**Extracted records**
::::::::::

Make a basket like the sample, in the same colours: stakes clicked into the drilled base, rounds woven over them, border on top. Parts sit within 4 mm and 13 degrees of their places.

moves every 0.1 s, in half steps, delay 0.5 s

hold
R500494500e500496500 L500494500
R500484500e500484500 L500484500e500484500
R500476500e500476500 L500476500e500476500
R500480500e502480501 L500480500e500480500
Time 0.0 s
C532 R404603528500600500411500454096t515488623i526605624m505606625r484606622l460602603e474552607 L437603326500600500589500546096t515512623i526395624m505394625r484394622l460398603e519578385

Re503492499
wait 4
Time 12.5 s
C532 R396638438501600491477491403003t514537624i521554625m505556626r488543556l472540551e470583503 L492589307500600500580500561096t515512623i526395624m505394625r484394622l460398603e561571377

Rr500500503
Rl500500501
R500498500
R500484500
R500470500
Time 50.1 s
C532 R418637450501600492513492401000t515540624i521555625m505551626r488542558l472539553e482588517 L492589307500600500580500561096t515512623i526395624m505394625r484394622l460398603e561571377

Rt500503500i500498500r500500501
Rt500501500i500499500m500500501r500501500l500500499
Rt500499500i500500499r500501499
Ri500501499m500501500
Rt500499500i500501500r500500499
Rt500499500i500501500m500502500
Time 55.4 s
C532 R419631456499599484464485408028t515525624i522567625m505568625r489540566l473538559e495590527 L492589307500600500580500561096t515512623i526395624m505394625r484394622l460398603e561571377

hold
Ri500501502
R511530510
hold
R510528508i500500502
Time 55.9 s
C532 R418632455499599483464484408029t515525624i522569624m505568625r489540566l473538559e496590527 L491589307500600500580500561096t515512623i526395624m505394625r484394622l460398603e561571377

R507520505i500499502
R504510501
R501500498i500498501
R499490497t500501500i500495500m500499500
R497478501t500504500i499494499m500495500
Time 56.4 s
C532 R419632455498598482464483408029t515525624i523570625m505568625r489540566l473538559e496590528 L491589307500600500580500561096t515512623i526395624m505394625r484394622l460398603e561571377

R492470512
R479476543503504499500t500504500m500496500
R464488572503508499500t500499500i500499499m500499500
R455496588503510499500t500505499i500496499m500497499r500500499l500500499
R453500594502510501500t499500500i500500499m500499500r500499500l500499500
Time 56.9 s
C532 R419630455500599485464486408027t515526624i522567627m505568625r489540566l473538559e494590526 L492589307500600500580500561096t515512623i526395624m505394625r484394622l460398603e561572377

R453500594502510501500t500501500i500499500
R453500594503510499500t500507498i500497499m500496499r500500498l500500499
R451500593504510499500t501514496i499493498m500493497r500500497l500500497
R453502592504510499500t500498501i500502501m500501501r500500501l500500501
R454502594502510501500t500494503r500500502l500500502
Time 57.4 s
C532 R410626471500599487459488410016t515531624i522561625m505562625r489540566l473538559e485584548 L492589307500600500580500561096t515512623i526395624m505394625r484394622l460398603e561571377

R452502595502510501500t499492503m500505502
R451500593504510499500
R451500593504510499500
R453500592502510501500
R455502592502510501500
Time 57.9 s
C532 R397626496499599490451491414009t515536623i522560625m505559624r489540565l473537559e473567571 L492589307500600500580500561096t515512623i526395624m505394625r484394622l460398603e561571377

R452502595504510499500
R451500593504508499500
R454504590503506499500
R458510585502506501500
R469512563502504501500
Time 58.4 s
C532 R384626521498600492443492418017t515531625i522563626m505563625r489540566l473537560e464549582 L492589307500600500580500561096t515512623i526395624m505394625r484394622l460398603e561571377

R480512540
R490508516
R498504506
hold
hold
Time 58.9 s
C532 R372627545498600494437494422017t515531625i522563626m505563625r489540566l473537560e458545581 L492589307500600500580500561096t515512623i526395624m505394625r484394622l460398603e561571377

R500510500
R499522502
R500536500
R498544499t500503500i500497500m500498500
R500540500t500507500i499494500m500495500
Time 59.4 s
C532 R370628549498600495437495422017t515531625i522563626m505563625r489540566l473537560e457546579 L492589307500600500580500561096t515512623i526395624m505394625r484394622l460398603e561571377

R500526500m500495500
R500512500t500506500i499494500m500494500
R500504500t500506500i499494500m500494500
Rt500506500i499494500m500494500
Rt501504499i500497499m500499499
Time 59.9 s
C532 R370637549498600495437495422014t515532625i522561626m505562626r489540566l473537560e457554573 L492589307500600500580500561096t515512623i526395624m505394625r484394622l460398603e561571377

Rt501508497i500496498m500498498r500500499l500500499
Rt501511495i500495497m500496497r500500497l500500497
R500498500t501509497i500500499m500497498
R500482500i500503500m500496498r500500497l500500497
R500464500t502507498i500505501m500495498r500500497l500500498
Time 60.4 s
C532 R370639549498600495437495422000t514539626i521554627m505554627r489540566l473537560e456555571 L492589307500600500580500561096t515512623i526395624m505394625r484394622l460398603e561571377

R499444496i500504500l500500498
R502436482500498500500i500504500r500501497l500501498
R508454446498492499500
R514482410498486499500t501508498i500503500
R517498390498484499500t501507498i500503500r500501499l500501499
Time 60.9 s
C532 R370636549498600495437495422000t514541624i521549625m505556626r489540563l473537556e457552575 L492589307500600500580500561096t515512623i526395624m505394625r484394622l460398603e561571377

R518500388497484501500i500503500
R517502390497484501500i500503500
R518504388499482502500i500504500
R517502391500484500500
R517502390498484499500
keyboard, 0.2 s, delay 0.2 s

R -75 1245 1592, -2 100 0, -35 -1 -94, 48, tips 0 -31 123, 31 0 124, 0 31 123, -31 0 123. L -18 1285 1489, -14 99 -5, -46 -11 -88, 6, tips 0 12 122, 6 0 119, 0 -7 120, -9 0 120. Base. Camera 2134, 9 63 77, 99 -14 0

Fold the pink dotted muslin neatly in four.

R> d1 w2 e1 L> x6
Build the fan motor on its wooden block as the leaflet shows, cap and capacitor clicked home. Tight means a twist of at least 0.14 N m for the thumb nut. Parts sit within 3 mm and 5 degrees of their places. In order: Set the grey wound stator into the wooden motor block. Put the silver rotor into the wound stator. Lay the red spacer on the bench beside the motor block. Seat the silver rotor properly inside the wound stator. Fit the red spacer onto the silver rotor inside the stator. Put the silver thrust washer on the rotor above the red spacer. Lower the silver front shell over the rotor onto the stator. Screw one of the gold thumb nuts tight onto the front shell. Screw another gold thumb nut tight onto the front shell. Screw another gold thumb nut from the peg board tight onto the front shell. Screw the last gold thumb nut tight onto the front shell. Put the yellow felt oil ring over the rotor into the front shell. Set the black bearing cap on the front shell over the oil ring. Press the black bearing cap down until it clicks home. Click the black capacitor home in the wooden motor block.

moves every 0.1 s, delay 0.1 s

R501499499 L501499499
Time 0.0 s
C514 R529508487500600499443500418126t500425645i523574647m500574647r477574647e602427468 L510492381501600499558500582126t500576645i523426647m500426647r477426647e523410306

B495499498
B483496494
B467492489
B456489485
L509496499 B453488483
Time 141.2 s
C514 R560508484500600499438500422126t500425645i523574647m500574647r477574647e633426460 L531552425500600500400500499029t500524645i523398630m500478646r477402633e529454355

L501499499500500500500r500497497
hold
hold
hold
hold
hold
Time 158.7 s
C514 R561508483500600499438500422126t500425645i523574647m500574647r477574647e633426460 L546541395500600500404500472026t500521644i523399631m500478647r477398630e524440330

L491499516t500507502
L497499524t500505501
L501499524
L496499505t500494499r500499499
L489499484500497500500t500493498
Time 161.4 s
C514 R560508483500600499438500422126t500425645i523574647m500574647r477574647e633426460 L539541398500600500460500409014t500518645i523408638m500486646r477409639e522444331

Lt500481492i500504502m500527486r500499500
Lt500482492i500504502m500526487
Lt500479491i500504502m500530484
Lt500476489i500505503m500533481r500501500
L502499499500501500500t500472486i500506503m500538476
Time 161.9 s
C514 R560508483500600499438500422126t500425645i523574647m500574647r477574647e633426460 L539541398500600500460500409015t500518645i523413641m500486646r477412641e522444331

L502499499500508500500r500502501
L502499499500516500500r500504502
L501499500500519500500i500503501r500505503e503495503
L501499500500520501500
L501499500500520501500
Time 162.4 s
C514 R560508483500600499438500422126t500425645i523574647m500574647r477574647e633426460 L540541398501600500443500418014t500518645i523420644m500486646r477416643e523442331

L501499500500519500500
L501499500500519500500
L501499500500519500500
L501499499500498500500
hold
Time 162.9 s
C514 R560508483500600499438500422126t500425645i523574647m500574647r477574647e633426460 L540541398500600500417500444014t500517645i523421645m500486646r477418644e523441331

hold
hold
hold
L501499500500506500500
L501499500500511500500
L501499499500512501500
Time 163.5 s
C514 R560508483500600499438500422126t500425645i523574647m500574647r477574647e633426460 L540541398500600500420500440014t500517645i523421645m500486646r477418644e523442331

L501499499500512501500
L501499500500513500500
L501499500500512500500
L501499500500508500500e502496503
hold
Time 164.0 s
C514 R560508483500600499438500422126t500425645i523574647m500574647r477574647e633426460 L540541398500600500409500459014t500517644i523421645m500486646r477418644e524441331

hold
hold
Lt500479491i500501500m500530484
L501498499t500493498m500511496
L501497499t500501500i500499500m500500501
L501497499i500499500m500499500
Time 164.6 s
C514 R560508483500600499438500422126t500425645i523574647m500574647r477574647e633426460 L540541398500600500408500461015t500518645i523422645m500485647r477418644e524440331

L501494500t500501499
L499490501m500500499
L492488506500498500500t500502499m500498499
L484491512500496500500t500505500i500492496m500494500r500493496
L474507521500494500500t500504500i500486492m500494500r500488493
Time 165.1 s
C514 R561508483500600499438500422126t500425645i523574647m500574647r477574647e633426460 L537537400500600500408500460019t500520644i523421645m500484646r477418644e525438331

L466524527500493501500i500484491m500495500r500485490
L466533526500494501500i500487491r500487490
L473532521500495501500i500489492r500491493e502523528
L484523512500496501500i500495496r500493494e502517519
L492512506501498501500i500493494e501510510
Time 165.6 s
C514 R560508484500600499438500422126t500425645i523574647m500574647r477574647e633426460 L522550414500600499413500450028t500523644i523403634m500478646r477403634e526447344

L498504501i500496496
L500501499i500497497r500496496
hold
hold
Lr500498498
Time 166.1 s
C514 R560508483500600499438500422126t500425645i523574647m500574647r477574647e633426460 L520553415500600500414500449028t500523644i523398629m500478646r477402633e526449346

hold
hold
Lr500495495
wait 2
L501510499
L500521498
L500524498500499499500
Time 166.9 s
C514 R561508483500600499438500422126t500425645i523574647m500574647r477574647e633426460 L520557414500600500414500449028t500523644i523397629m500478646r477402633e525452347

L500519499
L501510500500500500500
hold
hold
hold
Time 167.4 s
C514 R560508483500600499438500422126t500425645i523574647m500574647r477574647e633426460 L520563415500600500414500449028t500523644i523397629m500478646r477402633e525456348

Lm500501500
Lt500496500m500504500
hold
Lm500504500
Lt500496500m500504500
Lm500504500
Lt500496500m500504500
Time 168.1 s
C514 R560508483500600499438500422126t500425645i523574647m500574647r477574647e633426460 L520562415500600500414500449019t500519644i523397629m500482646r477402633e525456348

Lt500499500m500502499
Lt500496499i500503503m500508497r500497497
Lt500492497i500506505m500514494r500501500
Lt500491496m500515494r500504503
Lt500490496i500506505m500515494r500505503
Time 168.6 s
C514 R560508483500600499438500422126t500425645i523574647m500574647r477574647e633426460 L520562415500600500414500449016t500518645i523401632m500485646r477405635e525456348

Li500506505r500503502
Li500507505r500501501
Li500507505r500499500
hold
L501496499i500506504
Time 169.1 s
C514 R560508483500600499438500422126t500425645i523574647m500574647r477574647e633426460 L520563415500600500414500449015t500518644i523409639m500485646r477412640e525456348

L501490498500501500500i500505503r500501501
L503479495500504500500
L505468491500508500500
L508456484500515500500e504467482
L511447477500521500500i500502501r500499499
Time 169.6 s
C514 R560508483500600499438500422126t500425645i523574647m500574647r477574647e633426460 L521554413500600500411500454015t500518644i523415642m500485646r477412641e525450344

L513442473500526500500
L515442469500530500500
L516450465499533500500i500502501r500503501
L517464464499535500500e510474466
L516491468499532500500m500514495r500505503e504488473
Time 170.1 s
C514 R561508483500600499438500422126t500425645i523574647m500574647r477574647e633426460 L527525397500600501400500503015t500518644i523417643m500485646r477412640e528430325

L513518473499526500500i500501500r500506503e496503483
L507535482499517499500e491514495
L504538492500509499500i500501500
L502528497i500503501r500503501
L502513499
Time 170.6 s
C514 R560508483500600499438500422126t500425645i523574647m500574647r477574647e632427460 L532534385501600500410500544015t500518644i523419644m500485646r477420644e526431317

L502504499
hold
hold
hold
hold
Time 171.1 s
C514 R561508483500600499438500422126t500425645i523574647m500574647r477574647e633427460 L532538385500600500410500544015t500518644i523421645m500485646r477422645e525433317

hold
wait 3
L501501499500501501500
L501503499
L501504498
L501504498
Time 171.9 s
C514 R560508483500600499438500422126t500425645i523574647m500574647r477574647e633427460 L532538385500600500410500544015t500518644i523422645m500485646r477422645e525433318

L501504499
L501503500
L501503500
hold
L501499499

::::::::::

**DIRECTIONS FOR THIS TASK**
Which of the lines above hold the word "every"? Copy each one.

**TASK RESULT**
moves every 0.1 s, in half steps, delay 0.5 s
moves every 0.1 s, delay 0.1 s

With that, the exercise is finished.